Voici l'article paru dans la presse
Stupeur dans la vallée de la Bruche
Article paru dans les Dernières nouvelles d’Alsace le 27 avril 2005.
Proposition de reclassement en Roumanie à... 110 € par mois
Dans une ville et une vallée où se profilent des problèmes économiques, la proposition des dirigeants de Sem-Suhner ne passe pas, et avec raison !(Photo DNA)
Le fac-simile de la lettre dont nous reproduisons l’intégralité dans notre encadré ci-contre.(-)
A Schirmeck, l’entreprise Sem-Suhner licencie neuf personnes et leur propose, le plus sérieusement du monde, d’aller travailler en Roumanie aux conditions de ce pays, à 110 euros par mois ! Une offre qui suscite colère et indignation.
Implantée depuis 1968 dans la vallée de la Bruche, à Schirmeck, et spécialisée dans le bobinage des transformateurs électriques, notamment pour la branche téléphonie, l’entreprise Sem-Suhner - 43 personnes au total - vient de procéder à neuf suppressions d’emploi pour motif économique. Ces neuf salariées, toutes des femmes comme la grande majorité du personnel, ont reçu leur lettre de licenciement. Et ainsi que la loi l’exige, le patron leur propose une offre de reclassement... Mais, oh ! surprise, en Roumanie au sein de la société Système Contact-Médias-Roumanie, à 110 € brut par mois et pour 40 h par semaine...
Une chute du chiffre d’affaires de 70 %
Même s’il s’agit des tarifs pratiqués dans ce pays d’Europe centrale qui, comble de l’ironie, vient tout juste de signer son adhésion prévue en 2007 à la Communauté européenne, cette lettre (lire notre encadré) a - on s’en doute - provoqué la stupeur.
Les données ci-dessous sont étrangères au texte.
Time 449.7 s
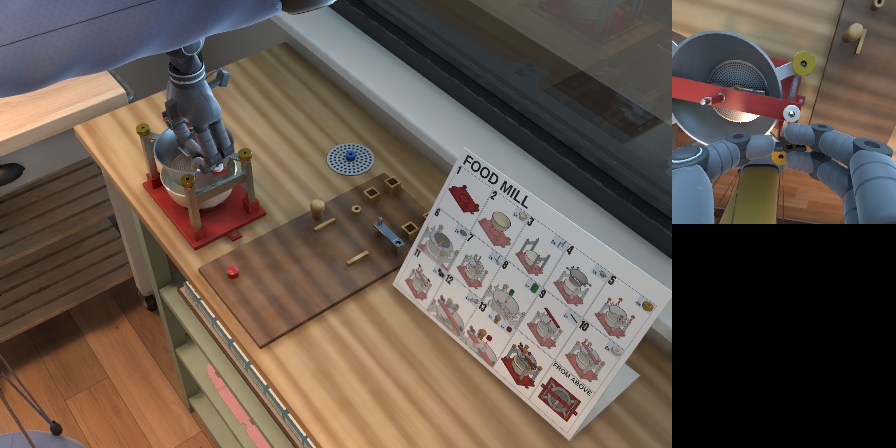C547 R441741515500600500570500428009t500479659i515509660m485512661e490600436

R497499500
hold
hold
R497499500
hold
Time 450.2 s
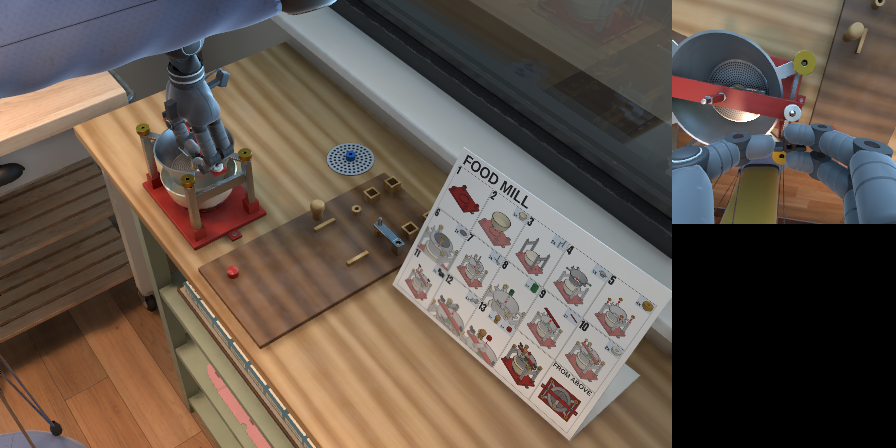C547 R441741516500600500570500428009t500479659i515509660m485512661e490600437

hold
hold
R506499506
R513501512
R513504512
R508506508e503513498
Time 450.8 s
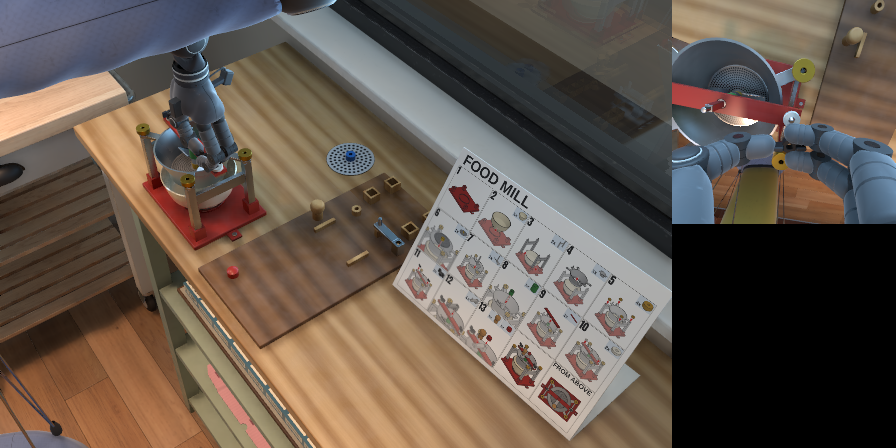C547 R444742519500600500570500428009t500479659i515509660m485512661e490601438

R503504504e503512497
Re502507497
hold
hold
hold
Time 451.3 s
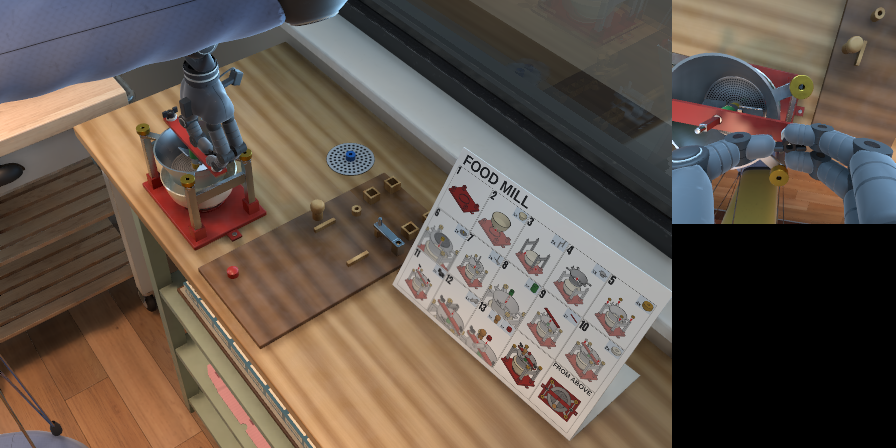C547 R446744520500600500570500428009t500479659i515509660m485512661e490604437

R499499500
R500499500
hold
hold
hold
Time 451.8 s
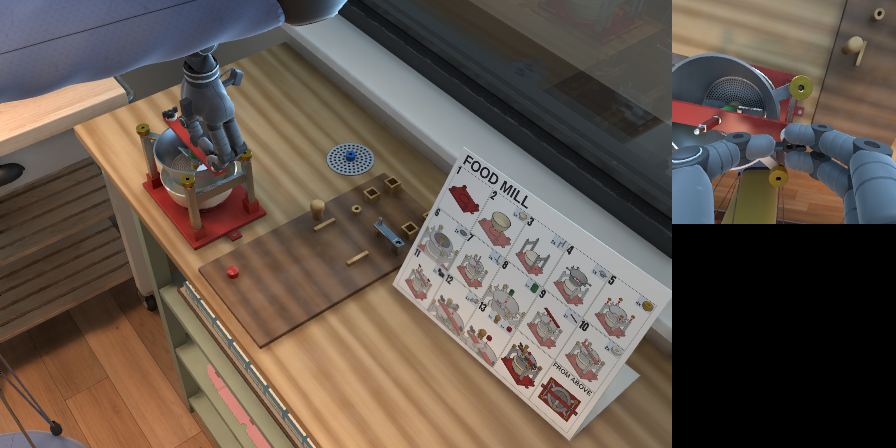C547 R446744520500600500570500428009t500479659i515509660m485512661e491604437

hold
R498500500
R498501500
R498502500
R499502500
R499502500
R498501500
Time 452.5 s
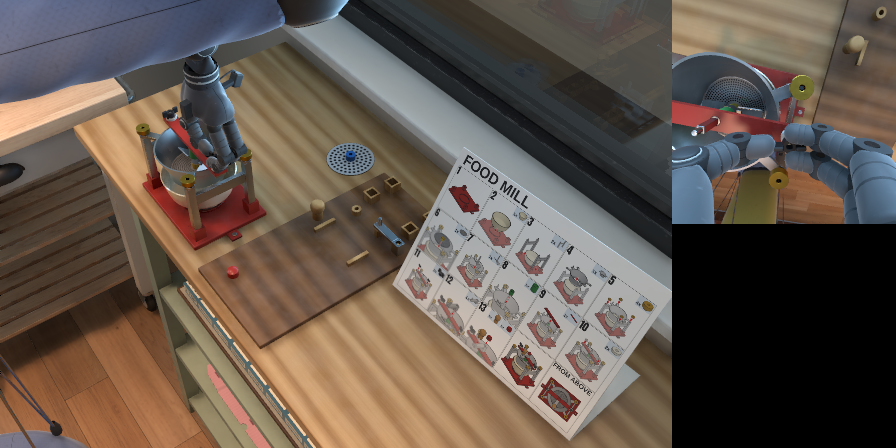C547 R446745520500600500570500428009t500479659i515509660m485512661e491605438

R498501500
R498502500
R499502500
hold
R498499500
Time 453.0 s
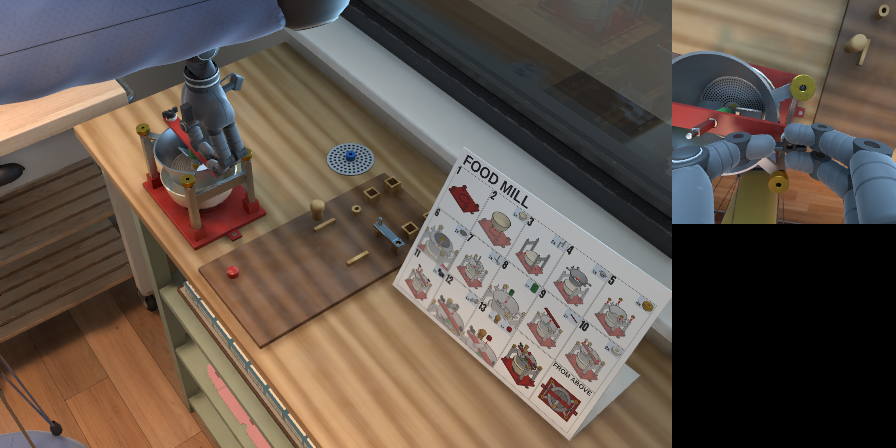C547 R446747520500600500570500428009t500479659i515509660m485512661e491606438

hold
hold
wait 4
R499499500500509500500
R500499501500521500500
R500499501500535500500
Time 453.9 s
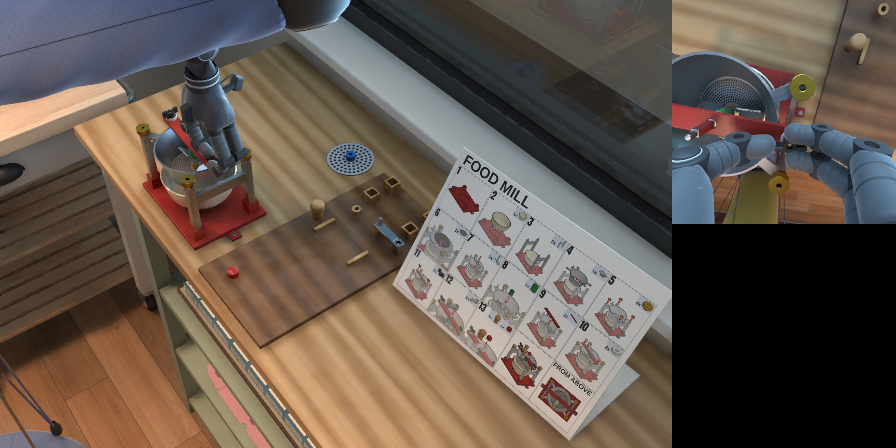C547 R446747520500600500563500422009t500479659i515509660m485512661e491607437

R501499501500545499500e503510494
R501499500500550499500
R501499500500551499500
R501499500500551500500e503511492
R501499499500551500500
Une décision difficile à prendre, selon le PDG Michel White, mais rendue inéluctable par le marché en crise de la téléphonie. « En 2000, explique le patron, notre plus gros client l’américain Lucent-Espace-Technologie a fermé sa filiale française, nous laissant une ardoise de 800 000 € ».
« Cette "catastrophe" ajoutée aux problèmes de France-Telecom et aux bas prix pratiqués sur ce marché par les pays de l’est et par l’Asie, a fait chuter notre chiffre d’affaires de 70 % », explique le dirigeant. « Il s’agit d’assurer la survie de l’entreprise. Dans la procédure que nous avons entamée, nous nous conformons à la loi. Il n’y aucune possibilité actuelle de reclassement dans la vallée de Schirmeck et aux environs. Seul notre partenaire roumain (ndlr : qui travaille en sous-traitance pour l’unité alsacienne) a répondu favorablement », se justifie Michel White, visiblement mal à l’aise.
« Nous pensions à un gag »
Les syndicats, non représentés chez Sem-Suhner, sont montés au créneau pour dénoncer ces pratiques a priori inédites tandis que les ouvrières licenciées ont pris la chose avec beaucoup de tristesse et de rancoeur. « Être congédiée après 27 ans de maison, c’est un choc. Mais cette proposition de reclassement en Roumanie nous a fait plutôt sourire car nous pensions toutes à un gag. Allez là-bas à ce salaire ! Vous vous doutez bien de notre décision », nous explique calmement Nadine en stigmatisant le laxisme d’un gouvernement qui laisse délocaliser à tout va !
« Il fallait oser ! »
C’est également ce que déplore Sylvie qui compte aussi 27 ans d’ancienneté et se retrouve du jour au lendemain sans emploi dans une vallée où il n’y a rien. « Ce reclassement proposé par la direction est lamentable. Il fallait oser le faire et ils l’ont fait. Si nos gouvernants continuent à fermer les yeux sur les délocalisations, on s’achemine vers une catastrophe économique », dénonce-t-elle, amère et lasse. Une opinion partagée par des nombreuses personnes interrogées dans la vallée qui fustigent une proposition honteuse.